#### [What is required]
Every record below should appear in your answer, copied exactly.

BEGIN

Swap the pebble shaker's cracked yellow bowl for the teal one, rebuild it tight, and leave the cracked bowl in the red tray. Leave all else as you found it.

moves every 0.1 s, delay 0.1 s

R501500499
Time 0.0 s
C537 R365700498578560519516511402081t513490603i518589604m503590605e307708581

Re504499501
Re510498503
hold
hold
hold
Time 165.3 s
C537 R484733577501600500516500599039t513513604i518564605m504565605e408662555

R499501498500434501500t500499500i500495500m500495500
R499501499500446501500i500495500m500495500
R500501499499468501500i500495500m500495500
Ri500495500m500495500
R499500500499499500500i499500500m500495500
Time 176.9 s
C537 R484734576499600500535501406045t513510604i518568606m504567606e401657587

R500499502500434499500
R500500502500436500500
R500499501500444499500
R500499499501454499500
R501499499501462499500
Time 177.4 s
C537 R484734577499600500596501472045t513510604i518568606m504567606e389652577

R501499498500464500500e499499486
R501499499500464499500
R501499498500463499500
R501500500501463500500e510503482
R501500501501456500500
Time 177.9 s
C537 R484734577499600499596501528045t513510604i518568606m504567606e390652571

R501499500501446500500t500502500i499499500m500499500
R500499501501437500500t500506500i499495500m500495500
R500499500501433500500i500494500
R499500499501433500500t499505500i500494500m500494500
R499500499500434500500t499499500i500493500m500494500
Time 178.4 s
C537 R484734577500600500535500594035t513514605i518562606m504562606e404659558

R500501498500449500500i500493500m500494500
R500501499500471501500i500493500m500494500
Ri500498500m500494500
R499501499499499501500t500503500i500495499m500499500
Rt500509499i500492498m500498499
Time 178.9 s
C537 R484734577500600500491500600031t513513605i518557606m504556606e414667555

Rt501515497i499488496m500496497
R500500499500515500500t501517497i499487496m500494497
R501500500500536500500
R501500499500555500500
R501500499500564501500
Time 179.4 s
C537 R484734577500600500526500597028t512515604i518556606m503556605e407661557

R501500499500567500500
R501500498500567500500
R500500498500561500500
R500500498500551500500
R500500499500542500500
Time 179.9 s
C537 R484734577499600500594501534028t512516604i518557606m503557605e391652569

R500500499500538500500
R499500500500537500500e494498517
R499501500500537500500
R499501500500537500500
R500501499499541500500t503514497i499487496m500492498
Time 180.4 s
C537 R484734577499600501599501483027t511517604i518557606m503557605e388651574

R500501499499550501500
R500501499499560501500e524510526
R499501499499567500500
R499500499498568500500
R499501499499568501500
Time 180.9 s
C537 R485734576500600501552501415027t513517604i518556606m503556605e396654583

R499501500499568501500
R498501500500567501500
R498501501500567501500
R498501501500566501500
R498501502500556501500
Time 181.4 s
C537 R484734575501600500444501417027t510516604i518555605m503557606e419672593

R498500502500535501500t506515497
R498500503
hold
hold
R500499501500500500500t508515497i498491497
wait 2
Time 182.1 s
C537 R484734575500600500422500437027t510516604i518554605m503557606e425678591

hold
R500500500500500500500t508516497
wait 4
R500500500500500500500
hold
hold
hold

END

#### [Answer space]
Swap the pebble shaker's cracked yellow bowl for the teal one, rebuild it tight, and leave the cracked bowl in the red tray. Leave all else as you found it.

moves every 0.1 s, delay 0.1 s

R501500499
Time 0.0 s
C537 R365700498578560519516511402081t513490603i518589604m503590605e307708581

Re504499501
Re510498503
hold
hold
hold
Time 165.3 s
C537 R484733577501600500516500599039t513513604i518564605m504565605e408662555

R499501498500434501500t500499500i500495500m500495500
R499501499500446501500i500495500m500495500
R500501499499468501500i500495500m500495500
Ri500495500m500495500
R499500500499499500500i499500500m500495500
Time 176.9 s
C537 R484734576499600500535501406045t513510604i518568606m504567606e401657587

R500499502500434499500
R500500502500436500500
R500499501500444499500
R500499499501454499500
R501499499501462499500
Time 177.4 s
C537 R484734577499600500596501472045t513510604i518568606m504567606e389652577

R501499498500464500500e499499486
R501499499500464499500
R501499498500463499500
R501500500501463500500e510503482
R501500501501456500500
Time 177.9 s
C537 R484734577499600499596501528045t513510604i518568606m504567606e390652571

R501499500501446500500t500502500i499499500m500499500
R500499501501437500500t500506500i499495500m500495500
R500499500501433500500i500494500
R499500499501433500500t499505500i500494500m500494500
R499500499500434500500t499499500i500493500m500494500
Time 178.4 s
C537 R484734577500600500535500594035t513514605i518562606m504562606e404659558

R500501498500449500500i500493500m500494500
R500501499500471501500i500493500m500494500
Ri500498500m500494500
R499501499499499501500t500503500i500495499m500499500
Rt500509499i500492498m500498499
Time 178.9 s
C537 R484734577500600500491500600031t513513605i518557606m504556606e414667555

Rt501515497i499488496m500496497
R500500499500515500500t501517497i499487496m500494497
R501500500500536500500
R501500499500555500500
R501500499500564501500
Time 179.4 s
C537 R484734577500600500526500597028t512515604i518556606m503556605e407661557

R501500499500567500500
R501500498500567500500
R500500498500561500500
R500500498500551500500
R500500499500542500500
Time 179.9 s
C537 R484734577499600500594501534028t512516604i518557606m503557605e391652569

R500500499500538500500
R499500500500537500500e494498517
R499501500500537500500
R499501500500537500500
R500501499499541500500t503514497i499487496m500492498
Time 180.4 s
C537 R484734577499600501599501483027t511517604i518557606m503557605e388651574

R500501499499550501500
R500501499499560501500e524510526
R499501499499567500500
R499500499498568500500
R499501499499568501500
Time 180.9 s
C537 R485734576500600501552501415027t513517604i518556606m503556605e396654583

R499501500499568501500
R498501500500567501500
R498501501500567501500
R498501501500566501500
R498501502500556501500
Time 181.4 s
C537 R484734575501600500444501417027t510516604i518555605m503557606e419672593

R498500502500535501500t506515497
R498500503
hold
hold
R500499501500500500500t508515497i498491497
wait 2
Time 182.1 s
C537 R484734575500600500422500437027t510516604i518554605m503557606e425678591

hold
R500500500500500500500t508516497
wait 4
R500500500500500500500
hold
hold
hold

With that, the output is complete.